Plan ahead: CNA's Practical Nursing program at many campuses has limited seats and admission is competitive. Apply early and have your documentation package ready by the fall deadline for programs starting the following September.
Campuses Relevant to NL Homeschool Families
CNA's main campuses are in St. John's (Prince Philip Drive), Corner Brook, Stephenville, Gander, Grand Falls-Windsor, Carbonear, and Happy Valley-Goose Bay. The Happy Valley-Goose Bay campus serves Labrador families and has strong connections to natural resources and technology programs relevant to the region. Online and blended delivery has expanded significantly, which is relevant for students in outport communities who cannot easily relocate.
Building the Right Documentation from Day One
The strongest position a homeschooling family in NL can take is to treat documentation as a running record, not a last-minute scramble. Your Form 312B progress reports, your subject-by-subject course records, and your student's test results all become raw material for the transcript you'll submit to CNA.
For families thinking ahead to CNA specifically, a few practical steps:
- Map your homeschool courses to NL curriculum outcomes — this makes the subject translation legible to an admissions officer.

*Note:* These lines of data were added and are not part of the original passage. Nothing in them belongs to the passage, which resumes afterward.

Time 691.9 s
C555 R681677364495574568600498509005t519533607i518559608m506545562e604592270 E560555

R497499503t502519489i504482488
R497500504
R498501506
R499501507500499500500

- Note grades and assessment methods for each course, not just completion.
- Keep dated work samples for math and English coursework — these are what a portfolio review will draw from.
- If there's a prerequisite gap (e.g., Grade 12 pre-calculus), plan a CDLI course rather than trying to document it entirely through homeschool records.
The Newfoundland and Labrador Homeschool Portfolio Kit includes a subject translation matrix and transcript template designed for exactly this kind of post-secondary preparation — mapping homeschool courses to the NL credit structure CNA and other institutions recognize.
The Honest Picture
CNA is more accessible for homeschool graduates than many families assume. It is not MUN — there is no formal personal statement process or rigid admissions policy. The admissions staff are pragmatic and have seen home-educated applicants before. What trips families up is showing up without documentation, or with documentation that doesn't speak the language admissions officers are used to seeing.
Build your records well, complete any CDLI prerequisites early, and contact the specific campus and program you're targeting. That direct conversation will tell you more than any general admissions page.